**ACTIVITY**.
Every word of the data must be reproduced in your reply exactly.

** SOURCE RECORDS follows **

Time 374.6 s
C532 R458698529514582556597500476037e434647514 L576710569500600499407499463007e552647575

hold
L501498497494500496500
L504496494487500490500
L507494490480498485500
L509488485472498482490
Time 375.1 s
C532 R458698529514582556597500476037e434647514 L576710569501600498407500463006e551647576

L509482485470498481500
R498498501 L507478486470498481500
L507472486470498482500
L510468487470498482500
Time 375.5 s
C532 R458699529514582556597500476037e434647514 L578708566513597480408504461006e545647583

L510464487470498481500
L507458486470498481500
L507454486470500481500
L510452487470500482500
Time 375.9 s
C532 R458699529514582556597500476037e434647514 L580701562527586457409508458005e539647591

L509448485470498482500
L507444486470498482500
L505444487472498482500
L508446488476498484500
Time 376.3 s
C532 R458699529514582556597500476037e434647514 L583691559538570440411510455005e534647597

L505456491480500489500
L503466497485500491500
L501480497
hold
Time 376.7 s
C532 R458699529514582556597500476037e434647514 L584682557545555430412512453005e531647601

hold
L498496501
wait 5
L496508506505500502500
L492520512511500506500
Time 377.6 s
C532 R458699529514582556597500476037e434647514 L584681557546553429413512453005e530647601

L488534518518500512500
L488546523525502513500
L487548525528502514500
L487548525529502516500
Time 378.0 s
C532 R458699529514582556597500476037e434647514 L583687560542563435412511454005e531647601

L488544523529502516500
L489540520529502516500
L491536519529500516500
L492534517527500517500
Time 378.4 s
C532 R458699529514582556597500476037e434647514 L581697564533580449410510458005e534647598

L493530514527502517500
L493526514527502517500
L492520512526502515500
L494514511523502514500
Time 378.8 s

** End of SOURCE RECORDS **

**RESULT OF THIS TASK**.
Time 374.6 s
C532 R458698529514582556597500476037e434647514 L576710569500600499407499463007e552647575

hold
L501498497494500496500
L504496494487500490500
L507494490480498485500
L509488485472498482490
Time 375.1 s
C532 R458698529514582556597500476037e434647514 L576710569501600498407500463006e551647576

L509482485470498481500
R498498501 L507478486470498481500
L507472486470498482500
L510468487470498482500
Time 375.5 s
C532 R458699529514582556597500476037e434647514 L578708566513597480408504461006e545647583

L510464487470498481500
L507458486470498481500
L507454486470500481500
L510452487470500482500
Time 375.9 s
C532 R458699529514582556597500476037e434647514 L580701562527586457409508458005e539647591

L509448485470498482500
L507444486470498482500
L505444487472498482500
L508446488476498484500
Time 376.3 s
C532 R458699529514582556597500476037e434647514 L583691559538570440411510455005e534647597

L505456491480500489500
L503466497485500491500
L501480497
hold
Time 376.7 s
C532 R458699529514582556597500476037e434647514 L584682557545555430412512453005e531647601

hold
L498496501
wait 5
L496508506505500502500
L492520512511500506500
Time 377.6 s
C532 R458699529514582556597500476037e434647514 L584681557546553429413512453005e530647601

L488534518518500512500
L488546523525502513500
L487548525528502514500
L487548525529502516500
Time 378.0 s
C532 R458699529514582556597500476037e434647514 L583687560542563435412511454005e531647601

L488544523529502516500
L489540520529502516500
L491536519529500516500
L492534517527500517500
Time 378.4 s
C532 R458699529514582556597500476037e434647514 L581697564533580449410510458005e534647598

L493530514527502517500
L493526514527502517500
L492520512526502515500
L494514511523502514500
Time 378.8 s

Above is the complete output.